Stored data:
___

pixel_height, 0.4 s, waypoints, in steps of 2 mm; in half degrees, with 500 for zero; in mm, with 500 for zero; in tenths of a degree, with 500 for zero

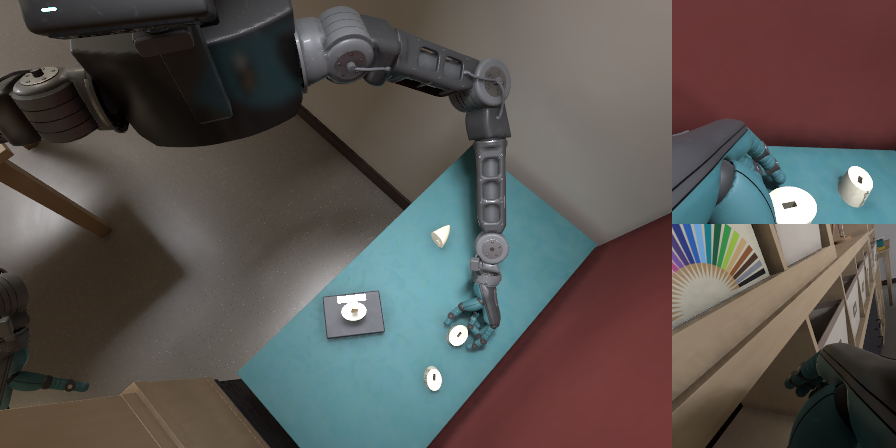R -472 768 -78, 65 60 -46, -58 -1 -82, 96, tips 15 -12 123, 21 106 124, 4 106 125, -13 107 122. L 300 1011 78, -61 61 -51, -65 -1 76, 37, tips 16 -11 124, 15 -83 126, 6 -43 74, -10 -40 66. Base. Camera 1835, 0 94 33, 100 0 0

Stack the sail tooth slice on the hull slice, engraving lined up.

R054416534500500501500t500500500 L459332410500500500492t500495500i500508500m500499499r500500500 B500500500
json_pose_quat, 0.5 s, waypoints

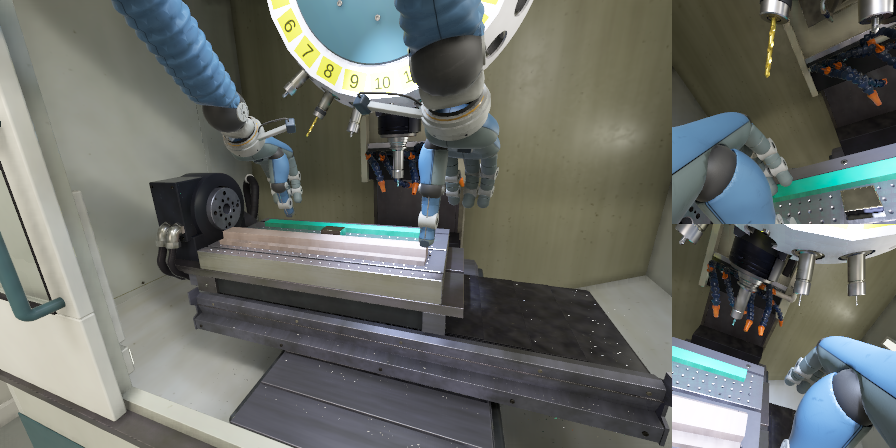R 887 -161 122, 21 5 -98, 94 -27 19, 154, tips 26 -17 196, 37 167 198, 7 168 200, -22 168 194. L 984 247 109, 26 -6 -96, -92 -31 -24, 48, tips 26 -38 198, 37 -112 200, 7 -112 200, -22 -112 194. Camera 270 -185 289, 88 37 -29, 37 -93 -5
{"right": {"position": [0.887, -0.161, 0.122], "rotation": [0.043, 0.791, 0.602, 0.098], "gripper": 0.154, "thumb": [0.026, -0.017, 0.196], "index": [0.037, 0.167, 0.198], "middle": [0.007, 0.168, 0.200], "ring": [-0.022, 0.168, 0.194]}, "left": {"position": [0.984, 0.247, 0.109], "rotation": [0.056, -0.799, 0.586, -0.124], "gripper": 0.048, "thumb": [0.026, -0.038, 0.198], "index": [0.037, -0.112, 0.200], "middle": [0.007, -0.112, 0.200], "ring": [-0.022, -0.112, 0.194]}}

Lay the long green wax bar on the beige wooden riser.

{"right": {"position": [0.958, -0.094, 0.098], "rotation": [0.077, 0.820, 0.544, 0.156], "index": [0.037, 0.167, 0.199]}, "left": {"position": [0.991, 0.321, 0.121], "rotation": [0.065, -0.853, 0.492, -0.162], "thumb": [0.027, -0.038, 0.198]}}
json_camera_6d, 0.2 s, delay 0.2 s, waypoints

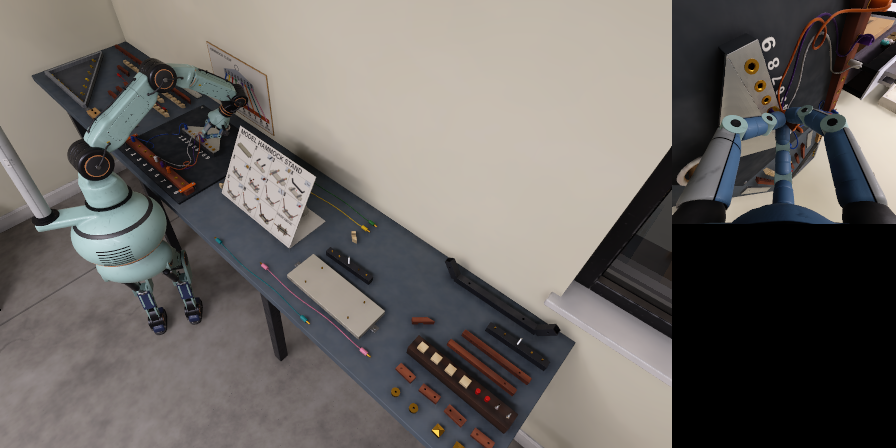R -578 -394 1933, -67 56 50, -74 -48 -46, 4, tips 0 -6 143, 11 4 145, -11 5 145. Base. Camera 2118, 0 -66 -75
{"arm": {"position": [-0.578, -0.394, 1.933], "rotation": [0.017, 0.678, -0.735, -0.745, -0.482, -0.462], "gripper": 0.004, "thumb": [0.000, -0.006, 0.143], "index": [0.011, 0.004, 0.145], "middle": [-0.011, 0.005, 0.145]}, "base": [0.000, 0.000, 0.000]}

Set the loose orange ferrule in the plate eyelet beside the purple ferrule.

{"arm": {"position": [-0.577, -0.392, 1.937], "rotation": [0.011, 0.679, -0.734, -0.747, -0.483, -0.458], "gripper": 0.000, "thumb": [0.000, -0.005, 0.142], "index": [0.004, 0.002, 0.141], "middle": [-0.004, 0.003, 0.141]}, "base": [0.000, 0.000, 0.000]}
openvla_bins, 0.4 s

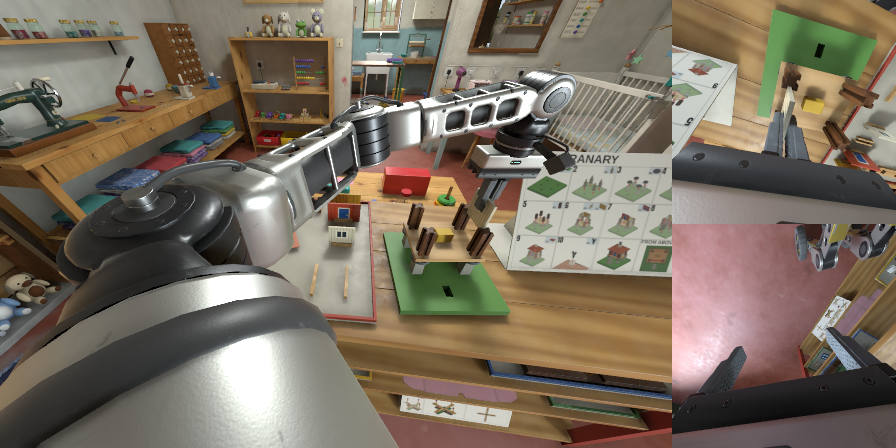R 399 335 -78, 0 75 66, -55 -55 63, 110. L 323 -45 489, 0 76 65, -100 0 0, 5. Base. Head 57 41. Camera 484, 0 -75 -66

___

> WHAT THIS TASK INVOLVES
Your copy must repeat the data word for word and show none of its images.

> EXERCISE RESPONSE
pixel_height, 0.4 s, waypoints, in steps of 2 mm; in half degrees, with 500 for zero; in mm, with 500 for zero; in tenths of a degree, with 500 for zero

R -472 768 -78, 65 60 -46, -58 -1 -82, 96, tips 15 -12 123, 21 106 124, 4 106 125, -13 107 122. L 300 1011 78, -61 61 -51, -65 -1 76, 37, tips 16 -11 124, 15 -83 126, 6 -43 74, -10 -40 66. Base. Camera 1835, 0 94 33, 100 0 0

Stack the sail tooth slice on the hull slice, engraving lined up.

R054416534500500501500t500500500 L459332410500500500492t500495500i500508500m500499499r500500500 B500500500
json_pose_quat, 0.5 s, waypoints

R 887 -161 122, 21 5 -98, 94 -27 19, 154, tips 26 -17 196, 37 167 198, 7 168 200, -22 168 194. L 984 247 109, 26 -6 -96, -92 -31 -24, 48, tips 26 -38 198, 37 -112 200, 7 -112 200, -22 -112 194. Camera 270 -185 289, 88 37 -29, 37 -93 -5
{"right": {"position": [0.887, -0.161, 0.122], "rotation": [0.043, 0.791, 0.602, 0.098], "gripper": 0.154, "thumb": [0.026, -0.017, 0.196], "index": [0.037, 0.167, 0.198], "middle": [0.007, 0.168, 0.200], "ring": [-0.022, 0.168, 0.194]}, "left": {"position": [0.984, 0.247, 0.109], "rotation": [0.056, -0.799, 0.586, -0.124], "gripper": 0.048, "thumb": [0.026, -0.038, 0.198], "index": [0.037, -0.112, 0.200], "middle": [0.007, -0.112, 0.200], "ring": [-0.022, -0.112, 0.194]}}

Lay the long green wax bar on the beige wooden riser.

{"right": {"position": [0.958, -0.094, 0.098], "rotation": [0.077, 0.820, 0.544, 0.156], "index": [0.037, 0.167, 0.199]}, "left": {"position": [0.991, 0.321, 0.121], "rotation": [0.065, -0.853, 0.492, -0.162], "thumb": [0.027, -0.038, 0.198]}}
json_camera_6d, 0.2 s, delay 0.2 s, waypoints

R -578 -394 1933, -67 56 50, -74 -48 -46, 4, tips 0 -6 143, 11 4 145, -11 5 145. Base. Camera 2118, 0 -66 -75
{"arm": {"position": [-0.578, -0.394, 1.933], "rotation": [0.017, 0.678, -0.735, -0.745, -0.482, -0.462], "gripper": 0.004, "thumb": [0.000, -0.006, 0.143], "index": [0.011, 0.004, 0.145], "middle": [-0.011, 0.005, 0.145]}, "base": [0.000, 0.000, 0.000]}

Set the loose orange ferrule in the plate eyelet beside the purple ferrule.

{"arm": {"position": [-0.577, -0.392, 1.937], "rotation": [0.011, 0.679, -0.734, -0.747, -0.483, -0.458], "gripper": 0.000, "thumb": [0.000, -0.005, 0.142], "index": [0.004, 0.002, 0.141], "middle": [-0.004, 0.003, 0.141]}, "base": [0.000, 0.000, 0.000]}
openvla_bins, 0.4 s

R 399 335 -78, 0 75 66, -55 -55 63, 110. L 323 -45 489, 0 76 65, -100 0 0, 5. Base. Head 57 41. Camera 484, 0 -75 -66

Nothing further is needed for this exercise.